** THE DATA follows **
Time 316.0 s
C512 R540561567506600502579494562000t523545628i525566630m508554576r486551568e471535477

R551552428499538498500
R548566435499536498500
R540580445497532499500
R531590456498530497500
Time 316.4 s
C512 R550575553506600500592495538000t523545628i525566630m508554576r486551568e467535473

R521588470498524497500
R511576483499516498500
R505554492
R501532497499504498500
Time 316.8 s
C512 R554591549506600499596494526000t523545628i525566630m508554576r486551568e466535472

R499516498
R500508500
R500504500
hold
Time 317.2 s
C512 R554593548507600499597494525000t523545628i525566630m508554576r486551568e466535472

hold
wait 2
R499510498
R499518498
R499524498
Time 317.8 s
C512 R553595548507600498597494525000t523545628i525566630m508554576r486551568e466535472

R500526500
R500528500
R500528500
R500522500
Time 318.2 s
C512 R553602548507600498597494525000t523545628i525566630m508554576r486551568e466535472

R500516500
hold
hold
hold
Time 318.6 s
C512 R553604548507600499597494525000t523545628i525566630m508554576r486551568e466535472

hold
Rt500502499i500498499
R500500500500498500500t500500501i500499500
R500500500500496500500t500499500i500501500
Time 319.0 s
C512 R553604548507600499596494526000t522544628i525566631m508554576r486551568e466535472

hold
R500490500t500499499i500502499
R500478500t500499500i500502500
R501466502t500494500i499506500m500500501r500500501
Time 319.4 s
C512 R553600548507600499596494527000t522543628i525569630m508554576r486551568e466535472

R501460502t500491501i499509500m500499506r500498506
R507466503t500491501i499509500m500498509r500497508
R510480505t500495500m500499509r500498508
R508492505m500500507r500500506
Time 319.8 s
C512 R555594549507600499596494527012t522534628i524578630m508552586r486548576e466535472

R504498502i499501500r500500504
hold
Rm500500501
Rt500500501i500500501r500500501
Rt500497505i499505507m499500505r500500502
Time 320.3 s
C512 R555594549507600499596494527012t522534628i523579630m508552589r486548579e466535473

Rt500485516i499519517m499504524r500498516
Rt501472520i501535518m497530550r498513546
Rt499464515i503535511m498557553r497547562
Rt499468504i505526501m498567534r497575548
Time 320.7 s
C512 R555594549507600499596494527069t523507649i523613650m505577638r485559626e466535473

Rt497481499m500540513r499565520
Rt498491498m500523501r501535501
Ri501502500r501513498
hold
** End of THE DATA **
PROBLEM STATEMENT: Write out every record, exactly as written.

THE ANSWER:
Time 316.0 s
C512 R540561567506600502579494562000t523545628i525566630m508554576r486551568e471535477

R551552428499538498500
R548566435499536498500
R540580445497532499500
R531590456498530497500
Time 316.4 s
C512 R550575553506600500592495538000t523545628i525566630m508554576r486551568e467535473

R521588470498524497500
R511576483499516498500
R505554492
R501532497499504498500
Time 316.8 s
C512 R554591549506600499596494526000t523545628i525566630m508554576r486551568e466535472

R499516498
R500508500
R500504500
hold
Time 317.2 s
C512 R554593548507600499597494525000t523545628i525566630m508554576r486551568e466535472

hold
wait 2
R499510498
R499518498
R499524498
Time 317.8 s
C512 R553595548507600498597494525000t523545628i525566630m508554576r486551568e466535472

R500526500
R500528500
R500528500
R500522500
Time 318.2 s
C512 R553602548507600498597494525000t523545628i525566630m508554576r486551568e466535472

R500516500
hold
hold
hold
Time 318.6 s
C512 R553604548507600499597494525000t523545628i525566630m508554576r486551568e466535472

hold
Rt500502499i500498499
R500500500500498500500t500500501i500499500
R500500500500496500500t500499500i500501500
Time 319.0 s
C512 R553604548507600499596494526000t522544628i525566631m508554576r486551568e466535472

hold
R500490500t500499499i500502499
R500478500t500499500i500502500
R501466502t500494500i499506500m500500501r500500501
Time 319.4 s
C512 R553600548507600499596494527000t522543628i525569630m508554576r486551568e466535472

R501460502t500491501i499509500m500499506r500498506
R507466503t500491501i499509500m500498509r500497508
R510480505t500495500m500499509r500498508
R508492505m500500507r500500506
Time 319.8 s
C512 R555594549507600499596494527012t522534628i524578630m508552586r486548576e466535472

R504498502i499501500r500500504
hold
Rm500500501
Rt500500501i500500501r500500501
Rt500497505i499505507m499500505r500500502
Time 320.3 s
C512 R555594549507600499596494527012t522534628i523579630m508552589r486548579e466535473

Rt500485516i499519517m499504524r500498516
Rt501472520i501535518m497530550r498513546
Rt499464515i503535511m498557553r497547562
Rt499468504i505526501m498567534r497575548
Time 320.7 s
C512 R555594549507600499596494527069t523507649i523613650m505577638r485559626e466535473

Rt497481499m500540513r499565520
Rt498491498m500523501r501535501
Ri501502500r501513498
hold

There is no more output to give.